Cally resumed her work at the desk in the hall. Joan came out of her office and crossed through the Hall several times, on her way to and from the kitchen to refill her tea mug, but she had nothing to say to Cally and did not look at her. Cally began to feel a little sorry about the snarky remark she’d made earlier – but not too sorry.
She dug through the papers she had filed the day before, and found the ones Bethany had told her about – bills with payment checks attached that had not yet been signed, and the notes saying “Ian please sign here.” She piled them on the corner of the desk, returning the ones that had been marked “paid” and initialed “I. M.” to their proper folders in the drawer.
After Nell and Foster had left for Blackthorn, Katarina came into the Hall to offer Cally lunch. Cally took the opportunity to ask her if she knew what had happened to the second pill bottle. “Only it was the one with the correct dose in it, the doctor said this morning.”

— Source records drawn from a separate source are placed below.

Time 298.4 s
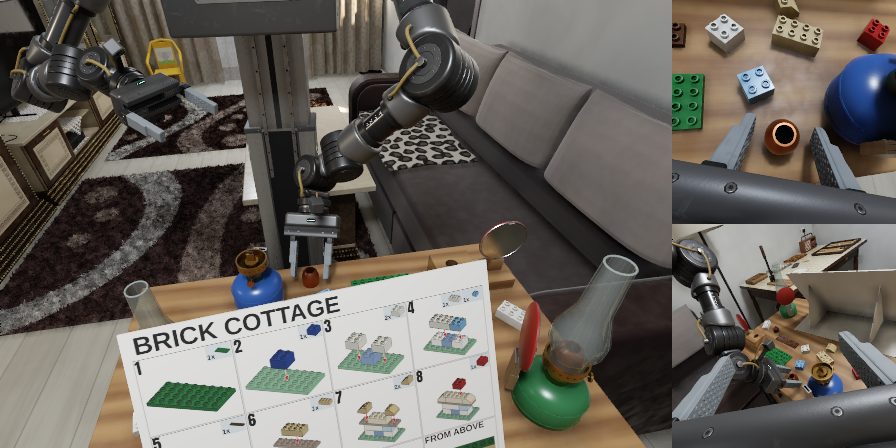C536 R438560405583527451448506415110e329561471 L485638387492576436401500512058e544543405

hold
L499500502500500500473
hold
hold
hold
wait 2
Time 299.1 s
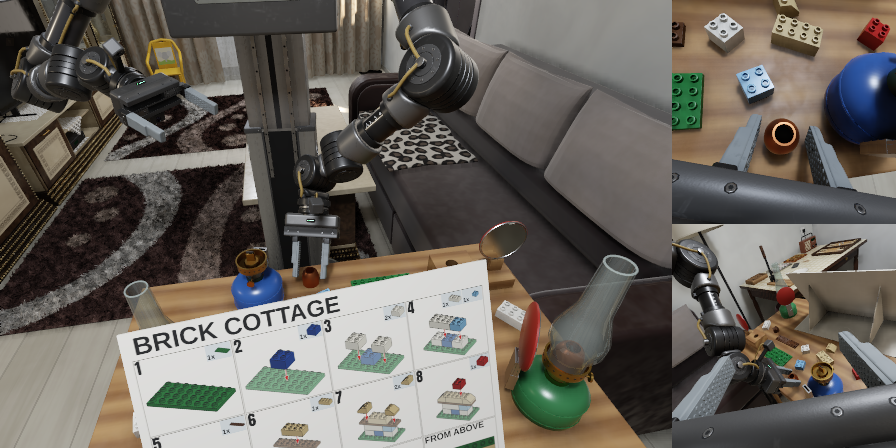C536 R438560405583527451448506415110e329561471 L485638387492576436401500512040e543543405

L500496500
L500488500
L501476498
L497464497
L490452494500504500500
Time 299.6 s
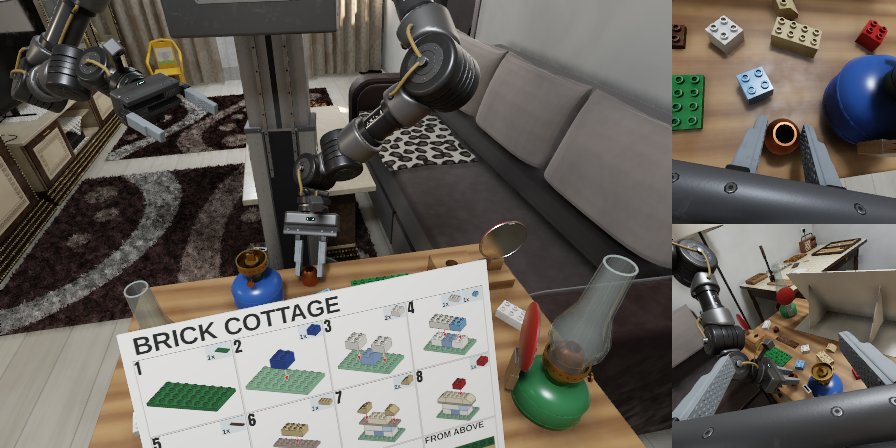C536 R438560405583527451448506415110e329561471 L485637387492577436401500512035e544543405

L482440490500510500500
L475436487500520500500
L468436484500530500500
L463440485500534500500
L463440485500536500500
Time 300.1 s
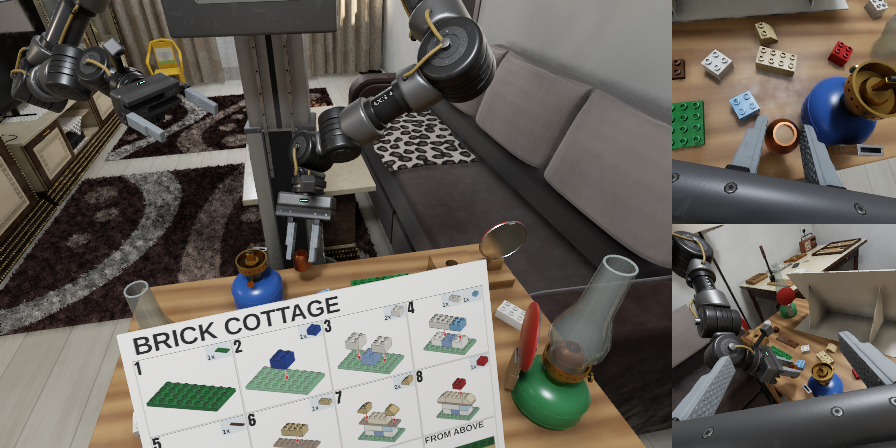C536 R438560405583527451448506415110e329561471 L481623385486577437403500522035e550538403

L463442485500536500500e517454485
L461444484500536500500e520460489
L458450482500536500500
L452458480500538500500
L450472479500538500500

“Oh, no.” Kat shook her head. “No, I didn’t do anything with either bottle. Maybe it fell off the night stand? I’ll look for it when I try to get Bethany to eat some lunch. If she’s awake and interested in company I’ll call down to you, and you can join us!”
“That would be nice,” she said, and then thought to suggest, “Maybe you can ask Ignacio if he’s seen the medicine?”
Katarina promised to do so, and Cally settled in to try and work on her book for a while, but she had hit a block after the first page of her new Chapter 1. Maybe it was Joan’s voice droning through the office doorway, complaining about various matters to unfortunate souls on the other end of the line, that was disturbing her. She turned on her MP3 player and put in her earbuds, combing through her research notes, looking for inspiration. Maybe she could interview Bethany tomorrow, if she was feeling better then.
And maybe she really would interview George, too. She looked up from time to time, half expecting – or hoping? – to see him slouching there smiling at her, but he did not put in an appearance that afternoon.
Over the course of the afternoon, Cally took several phone calls from people wanting to book reservations. Most of them were people who wanted to stay at Vale House during October, due to the house’s reputation for being haunted. But when Cally looked at the October section of the register, she found it already booked almost solid. “Maybe Joan has something there, after all,” she thought, noting with a smile that the Iversons had booked the Wisteria Room for October 31.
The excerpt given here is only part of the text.